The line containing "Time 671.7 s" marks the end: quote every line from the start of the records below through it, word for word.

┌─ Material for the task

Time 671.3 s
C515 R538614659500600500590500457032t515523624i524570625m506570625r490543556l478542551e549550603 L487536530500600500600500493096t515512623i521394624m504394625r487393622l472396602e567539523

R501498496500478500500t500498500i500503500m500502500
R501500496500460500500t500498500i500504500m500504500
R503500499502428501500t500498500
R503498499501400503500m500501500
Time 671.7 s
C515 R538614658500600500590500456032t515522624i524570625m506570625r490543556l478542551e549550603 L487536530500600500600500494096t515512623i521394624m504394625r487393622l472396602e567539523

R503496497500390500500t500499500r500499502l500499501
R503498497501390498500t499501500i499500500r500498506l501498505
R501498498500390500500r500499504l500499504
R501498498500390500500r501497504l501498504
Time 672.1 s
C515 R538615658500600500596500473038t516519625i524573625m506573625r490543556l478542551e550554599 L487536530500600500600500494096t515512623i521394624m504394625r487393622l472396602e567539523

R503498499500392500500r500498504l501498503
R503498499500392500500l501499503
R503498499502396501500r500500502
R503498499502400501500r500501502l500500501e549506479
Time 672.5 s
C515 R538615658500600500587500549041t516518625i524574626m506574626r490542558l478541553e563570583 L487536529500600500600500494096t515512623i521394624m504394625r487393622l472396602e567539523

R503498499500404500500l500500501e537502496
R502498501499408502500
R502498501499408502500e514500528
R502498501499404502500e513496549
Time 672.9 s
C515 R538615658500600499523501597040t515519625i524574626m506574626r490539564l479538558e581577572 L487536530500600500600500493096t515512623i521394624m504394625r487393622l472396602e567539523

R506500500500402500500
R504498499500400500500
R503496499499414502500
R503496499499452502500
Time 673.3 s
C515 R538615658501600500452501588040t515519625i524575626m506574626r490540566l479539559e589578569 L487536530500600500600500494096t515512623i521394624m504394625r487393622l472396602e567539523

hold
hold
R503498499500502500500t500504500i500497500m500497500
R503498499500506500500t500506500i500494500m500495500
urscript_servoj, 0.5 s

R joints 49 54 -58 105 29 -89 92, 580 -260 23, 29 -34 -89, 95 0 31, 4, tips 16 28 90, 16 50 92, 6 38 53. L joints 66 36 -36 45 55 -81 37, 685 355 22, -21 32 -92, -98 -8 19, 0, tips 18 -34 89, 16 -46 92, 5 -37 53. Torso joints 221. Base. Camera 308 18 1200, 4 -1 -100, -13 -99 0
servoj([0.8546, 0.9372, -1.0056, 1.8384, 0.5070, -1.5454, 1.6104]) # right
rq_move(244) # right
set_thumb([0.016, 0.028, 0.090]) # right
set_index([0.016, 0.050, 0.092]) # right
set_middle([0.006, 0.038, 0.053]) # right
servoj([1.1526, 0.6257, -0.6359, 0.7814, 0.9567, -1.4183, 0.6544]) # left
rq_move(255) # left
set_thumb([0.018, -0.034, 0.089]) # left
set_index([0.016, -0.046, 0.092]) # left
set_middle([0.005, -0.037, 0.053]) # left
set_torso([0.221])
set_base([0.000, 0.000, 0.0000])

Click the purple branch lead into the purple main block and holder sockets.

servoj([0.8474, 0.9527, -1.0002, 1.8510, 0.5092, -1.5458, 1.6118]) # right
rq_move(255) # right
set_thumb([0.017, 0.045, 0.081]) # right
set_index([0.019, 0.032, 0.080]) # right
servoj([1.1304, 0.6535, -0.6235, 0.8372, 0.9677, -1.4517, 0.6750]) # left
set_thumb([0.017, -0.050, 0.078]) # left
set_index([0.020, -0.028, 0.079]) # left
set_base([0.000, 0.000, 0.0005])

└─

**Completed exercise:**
Time 671.3 s
C515 R538614659500600500590500457032t515523624i524570625m506570625r490543556l478542551e549550603 L487536530500600500600500493096t515512623i521394624m504394625r487393622l472396602e567539523

R501498496500478500500t500498500i500503500m500502500
R501500496500460500500t500498500i500504500m500504500
R503500499502428501500t500498500
R503498499501400503500m500501500
Time 671.7 s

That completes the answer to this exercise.